= Military history of the Cayman Islands =

The defence of the Cayman Islands has been and currently remains the responsibility of the United Kingdom.

Before the independence of Jamaica in 1962, the Cayman Islands were under the same administration as Jamaica. As such, the responsibility of the defence of the Cayman Islands and Jamaica was provided by the United Kingdom and the British Garrison in Jamaica, now known as the Jamaica Defence Force. Since Jamaica's Independence, the Cayman Islands remain strongly with the United Kingdom and the defence of Cayman was retained solely by the United Kingdom.

== Colonial era ==
In 1662, the governor to Jamaica, Lord Windsor, was given royal instructions to take charge of the Cayman Islands by means of planning and raising fortifications in Cayman. Eventually, Fort George was built up around 1790. This is one of the earliest known military undertakings in the Cayman Islands.

== World War II ==
During World War II, a company of the Jamaican Home Guard was established in Grand Cayman in 1942. The Home Guard consisted of 44 officers and men.

Dobson Hall, the main barracks for the Home Guard in Cayman, was located in the capital George Town.

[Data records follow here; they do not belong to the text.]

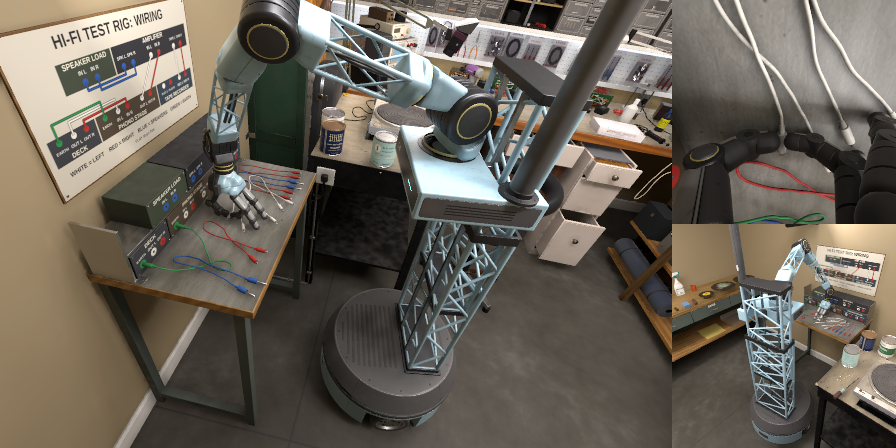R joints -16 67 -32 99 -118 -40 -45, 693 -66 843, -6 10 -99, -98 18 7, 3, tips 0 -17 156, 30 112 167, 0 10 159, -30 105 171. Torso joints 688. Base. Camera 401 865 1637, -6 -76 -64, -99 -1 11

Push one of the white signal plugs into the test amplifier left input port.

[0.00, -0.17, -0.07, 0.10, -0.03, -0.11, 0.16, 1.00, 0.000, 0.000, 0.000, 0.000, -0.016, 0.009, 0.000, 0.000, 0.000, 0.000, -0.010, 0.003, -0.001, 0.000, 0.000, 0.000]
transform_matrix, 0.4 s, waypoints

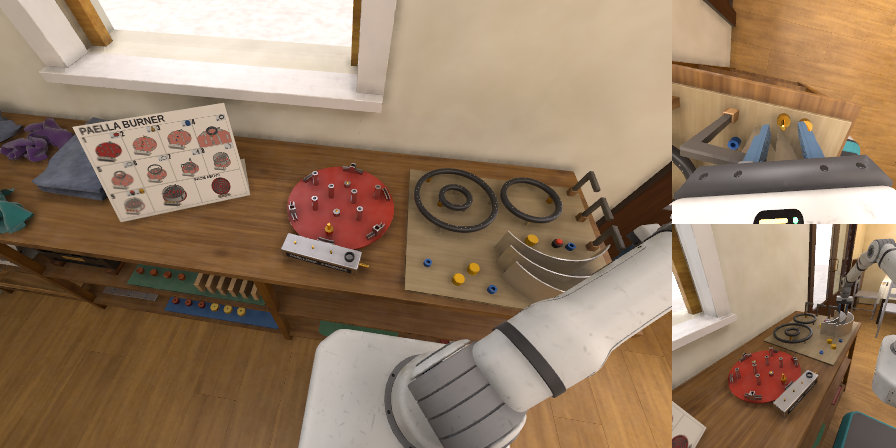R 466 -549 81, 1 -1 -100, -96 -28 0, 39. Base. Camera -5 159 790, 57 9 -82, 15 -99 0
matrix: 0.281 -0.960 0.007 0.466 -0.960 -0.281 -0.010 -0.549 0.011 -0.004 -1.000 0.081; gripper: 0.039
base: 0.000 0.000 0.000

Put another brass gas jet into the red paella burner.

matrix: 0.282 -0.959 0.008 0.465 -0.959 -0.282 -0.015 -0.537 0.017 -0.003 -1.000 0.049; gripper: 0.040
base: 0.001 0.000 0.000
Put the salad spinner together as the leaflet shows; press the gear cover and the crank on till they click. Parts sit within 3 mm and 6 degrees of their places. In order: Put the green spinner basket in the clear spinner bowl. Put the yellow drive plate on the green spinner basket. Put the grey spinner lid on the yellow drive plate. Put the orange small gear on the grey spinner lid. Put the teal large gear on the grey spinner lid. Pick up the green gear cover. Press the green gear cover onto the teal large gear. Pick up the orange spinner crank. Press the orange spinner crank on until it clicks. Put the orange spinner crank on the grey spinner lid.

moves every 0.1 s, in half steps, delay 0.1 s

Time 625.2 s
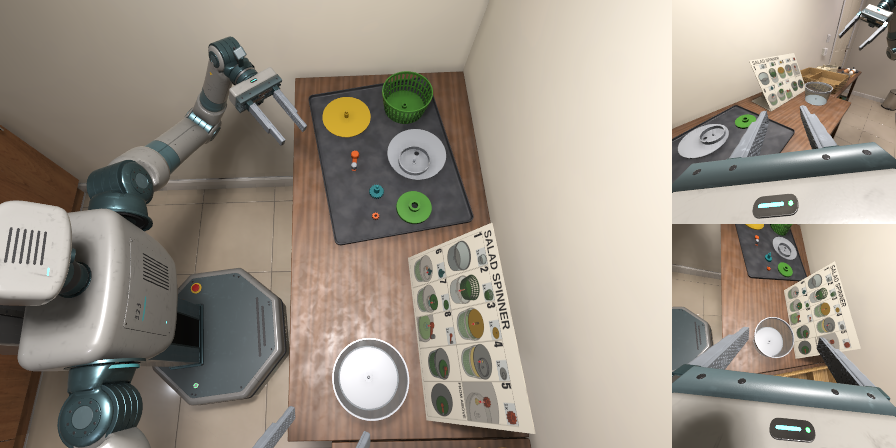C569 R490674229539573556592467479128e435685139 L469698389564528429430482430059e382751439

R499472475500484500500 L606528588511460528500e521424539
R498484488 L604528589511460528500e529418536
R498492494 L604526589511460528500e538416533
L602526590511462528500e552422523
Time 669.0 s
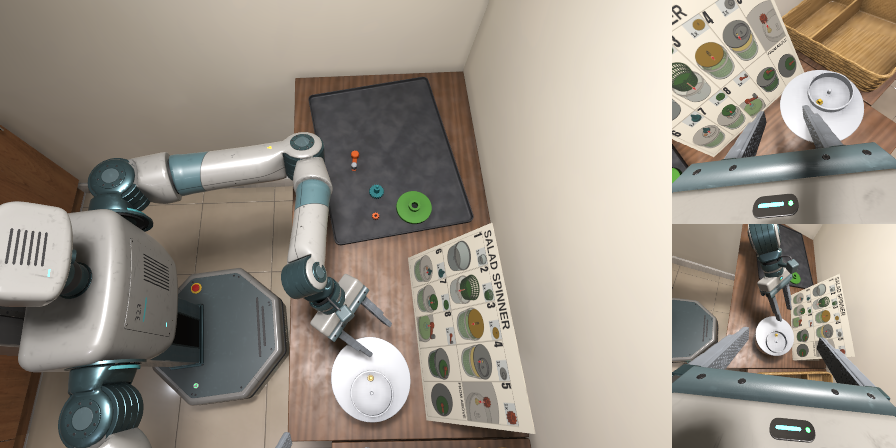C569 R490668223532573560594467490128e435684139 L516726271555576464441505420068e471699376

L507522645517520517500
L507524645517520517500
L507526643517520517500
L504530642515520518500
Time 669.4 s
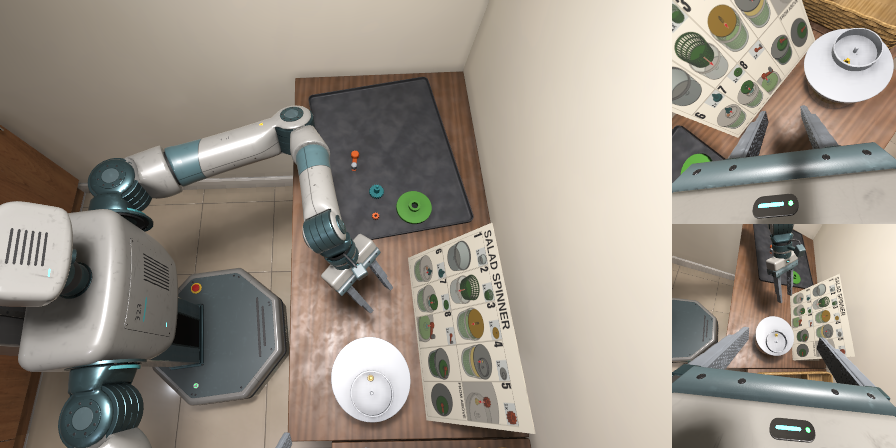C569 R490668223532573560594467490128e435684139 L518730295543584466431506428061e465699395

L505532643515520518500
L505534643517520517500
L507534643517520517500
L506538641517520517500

, a Royal Navy , was launched during World War II on 6 September 1943. It was named after the Cayman Islands. The ship was used for patrol and escort duty during the war. After the war the ship was sold for scrapping on 1 July 1947.

The Cayman Company Home Guard was disbanded in 1945 after the war ended.

During World War II, the United States Government made agreements with the United Kingdom Government to establish a United States Naval Station in Grand Cayman. As German U-Boat activity decreased during the war, the naval base was handed over to the United States Coast Guard in 1945. The United States Coast Guard Station in Cayman was also eventually disbanded sometime after World War II.

== Present day ==
Many Caymanians served in the British Forces, as well as the United States Forces, and partook in many major conflicts around the world including the Falklands War, Vietnam War, Gulf War, Iraq, and Afghanistan. There are still a number of Caymanians serving in the UK and US Forces.

The United Kingdom regularly sends Royal Navy or Royal Fleet Auxiliary ships as a part of Atlantic Patrol (NORTH) tasking. These ships' main mission in the region is to maintain British Sovereignty for the Overseas Territories, humanitarian aid and disaster relief during disasters such as hurricanes, which are common in the area, and for counter-narcotic operations.

Also, the United States sometimes makes Cayman a port of call for Coast Guard cutters. On multiple occasions, the United States flies their military aircraft over the Caribbean, stopping at Grand Cayman's Owen Roberts International Airport and mostly continuing onwards back and forth to either USSOUTHCOM Joint Task Force Bravo base in Honduras or to Naval Air Station Key West.

On a couple of occasions, USSOUTHCOM Joint Task Force Bravo has deployed to the Caribbean during hurricane disaster relief operations using Grand Cayman as a forward operating base or staging area.

===Establishment of the Cayman Islands Coast Guard===

For many years, the Cayman Islands Government had been discussing, internally and with the British Government, the development of a Coast Guard to improve border control, counter-narcotic operations, and search-and-rescue capabilities. This became more urgent after a major incident with a boat missing at sea with children on board, which led to a major maritime search. This search, which was spearheaded by the Royal Cayman Islands Police Service Marine Unit along with the Jamaica Defence Force Coast Guard and the United States Coast Guard, ended with the boat found, one found dead all other persons lost and presumed drowned.

This led to a major inquiry on Cayman's capabilities in maritime search and rescue and border control. The inquiry led to a major push to get the Cayman Islands Coast Guard off the ground. In mid-2018, the Commander and Second in Command of the Coast Guard were appointed, with the first Coast Guard ship commissioned in late 2019, and operational in 2020.

The Coast Guard Commander and Second in Command took part in a joint operation with the United States Coast Guard and the Jamaica Defence Force Coast Guard known as Operation Riptide, making it the first Operation for the Cayman Islands Coast Guard.

===Establishment of the Cayman Islands Regiment===

For several years, talks in Cayman took place about the development of an auxiliary force to assist Cayman in major crises or times of disasters, like hurricanes. These talks increased and included the United Kingdom. In 2016–2019, the Atlantic hurricane seasons were disastrous for the region. The development of the Cayman Islands Regiment was finalized by 2019 with a visit from the UK Minister for the Armed Forces Mark Lancaster. Recruitment began in late 2019 and the Regiment became operational in 2020.